If a backend cannot support a modifier faithfully, InQL must report an explicit diagnostic or use a semantics-preserving fallback. It must not ignore the modifier.

Design details

Syntax

This RFC does not require one final public syntax. It permits method-like aggregate modifiers, query-block SQL modifiers, or explicit helper functions if they lower to the same aggregate-measure model.

Semantics

Modifiers are part of the aggregate measure. Modifier order must be semantically defined. Filtering happens before distinctness unless a specific aggregate entry defines otherwise; ordering applies to the input sequence seen by order-sensitive aggregates after filtering and distinct handling.

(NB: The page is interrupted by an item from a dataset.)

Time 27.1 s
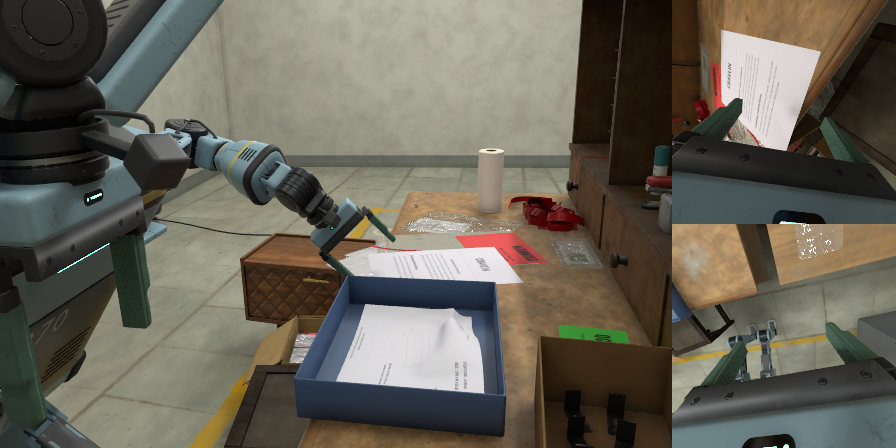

Interaction with other InQL surfaces

query {} blocks may expose COUNT(DISTINCT .id) and sum(.amount) FILTER (WHERE .status == "paid") if the grammar supports those spellings. Dataframe method chains may expose method-like modifier builders. Both must produce the same aggregate-measure semantics.

Compatibility / migration

Existing aggregate helpers remain valid. New compatibility helpers such as count_distinct and count_if may be added as aliases or sugar over modifiers, but docs should teach modifiers as the canonical model.

Alternatives considered

  • One function per aggregate combination. Rejected because it creates avoidable catalog sprawl and weakens composability.
  • Only SQL syntax, no method-chain modifier form. Rejected because dataframe authoring also needs aggregate modifiers.
  • Ignore unsupported modifiers on limited backends. Rejected because it silently changes query results.

Drawbacks

  • Aggregate measures become richer values with their own internal structure.
  • Ordered aggregate semantics require a clear ordering model before every backend can support them.
  • Compatibility helpers can obscure the canonical model if documented poorly.

Layers affected

  • InQL specification — aggregate modifiers must compose with aggregate measures without violating the scalar-versus-aggregate boundary.
  • InQL library package — aggregate builders should expose modifier construction or compatibility helpers.
  • Incan compiler — query-block aggregate syntax must lower modifiers faithfully where supported.
  • Execution / interchange — Prism and Substrait lowering must preserve filter, distinct, and ordering semantics or reject unsupported forms.
  • Documentation — aggregate docs should prefer the modifier model and list compatibility helper aliases.

Unresolved questions

  • Should count_if(null) count zero rows or follow a stricter boolean-null diagnostic rule?
  • Which aggregate functions must allow ordered input in the initial modifier contract, especially listagg, percentile_cont, and percentile_disc?